Where were her partners?

Where was Mrs. Shaw, the postmistress? She'd once caught the designated bank robber by threatening him with a frying pan.

Then he was on her. This time, she moved as quickly as he did. She knew he wouldn't hurt her, just disable her, jerk her onto her face and humiliate her in front of everyone, which would be infinitely worse than being actually hurt. She rolled to the side, came up, saw Porter Forge from the corner of her eye, caught the SIG from him, turned and fired. She got him in midleap.

The red paint spread all over the front of his white shirt, his conservative tie, and his dark blue suit.

He flailed about, managing to keep his balance. He straightened, stared down at her, stared down at his shirt, grunted, and fell onto his back into the flower bed, his arms flung out.

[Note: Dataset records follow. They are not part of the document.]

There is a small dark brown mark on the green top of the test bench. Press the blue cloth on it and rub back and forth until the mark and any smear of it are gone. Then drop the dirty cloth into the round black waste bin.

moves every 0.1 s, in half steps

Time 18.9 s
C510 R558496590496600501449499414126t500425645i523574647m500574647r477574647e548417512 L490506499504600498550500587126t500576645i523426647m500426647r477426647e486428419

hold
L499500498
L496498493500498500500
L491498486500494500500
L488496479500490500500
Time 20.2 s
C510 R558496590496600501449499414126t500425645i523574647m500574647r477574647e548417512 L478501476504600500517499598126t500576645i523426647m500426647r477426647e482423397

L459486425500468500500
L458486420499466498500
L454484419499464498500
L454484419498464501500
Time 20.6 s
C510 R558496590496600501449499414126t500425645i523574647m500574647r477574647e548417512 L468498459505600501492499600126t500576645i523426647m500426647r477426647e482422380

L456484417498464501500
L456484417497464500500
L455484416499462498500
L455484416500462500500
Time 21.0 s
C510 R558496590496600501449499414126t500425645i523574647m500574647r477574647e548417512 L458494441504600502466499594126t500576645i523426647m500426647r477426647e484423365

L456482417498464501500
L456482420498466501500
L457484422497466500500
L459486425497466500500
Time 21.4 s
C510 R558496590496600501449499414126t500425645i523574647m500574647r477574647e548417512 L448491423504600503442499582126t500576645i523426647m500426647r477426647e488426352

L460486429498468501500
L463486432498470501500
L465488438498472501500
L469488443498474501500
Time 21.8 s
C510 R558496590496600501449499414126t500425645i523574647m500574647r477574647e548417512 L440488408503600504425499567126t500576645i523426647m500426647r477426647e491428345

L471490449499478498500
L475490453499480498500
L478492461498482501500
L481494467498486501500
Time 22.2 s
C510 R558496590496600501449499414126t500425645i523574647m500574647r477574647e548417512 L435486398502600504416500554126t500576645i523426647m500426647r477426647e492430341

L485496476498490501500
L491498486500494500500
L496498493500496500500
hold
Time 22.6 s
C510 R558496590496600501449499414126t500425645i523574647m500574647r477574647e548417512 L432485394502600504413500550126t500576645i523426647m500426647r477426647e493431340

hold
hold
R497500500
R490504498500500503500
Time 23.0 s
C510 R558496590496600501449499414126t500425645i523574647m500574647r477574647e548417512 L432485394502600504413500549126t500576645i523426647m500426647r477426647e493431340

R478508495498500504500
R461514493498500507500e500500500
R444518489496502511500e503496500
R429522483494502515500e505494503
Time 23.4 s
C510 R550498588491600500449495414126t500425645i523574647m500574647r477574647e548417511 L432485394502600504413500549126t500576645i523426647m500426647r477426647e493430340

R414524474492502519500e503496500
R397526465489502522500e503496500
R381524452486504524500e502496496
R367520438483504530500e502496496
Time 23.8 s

“Sherlock, you idiot, you shot the new coach of Hogan's Alley High School's football team!” It was the mayor of Hogan's Alley and he wasn't happy. He stood over her, yelling. “Didn't you read the paper? Didn't you see his picture? You live here and you don't know what's going on? Coach Savich was hired last week. You just killed an innocent man.”

“She also made me rip my pants,” Savich said, coming up in a graceful motion. He shook himself, wiping dirt off his hands onto his filthy pants.

“He tried to kill me,” she said, rising slowly, still pointing the SIG at him. “Also, he shouldn't be talking. He should be acting dead.”

“She's right.” Savich sprawled onto his back again, his arms flung out, his eyes closed.

“He was only defending himself,” said the woman who'd yelled her head off. “He's the new coach and you killed him.”

She knew she wasn't wrong.

“I don't know about that,” Porter Forge said, that drawl of his so slow she could have said the same thing at least three times before he'd gotten it out. “Suh,” he continued to the mayor who was standing at his elbow, “I believe I saw a wanted poster on this big fella. He's gone and robbed banks all over the South. Yep, that's where I saw his picture, on one of the Atlanta PD posters, suh. Sherlock here did well. She brought down a really bad guy.”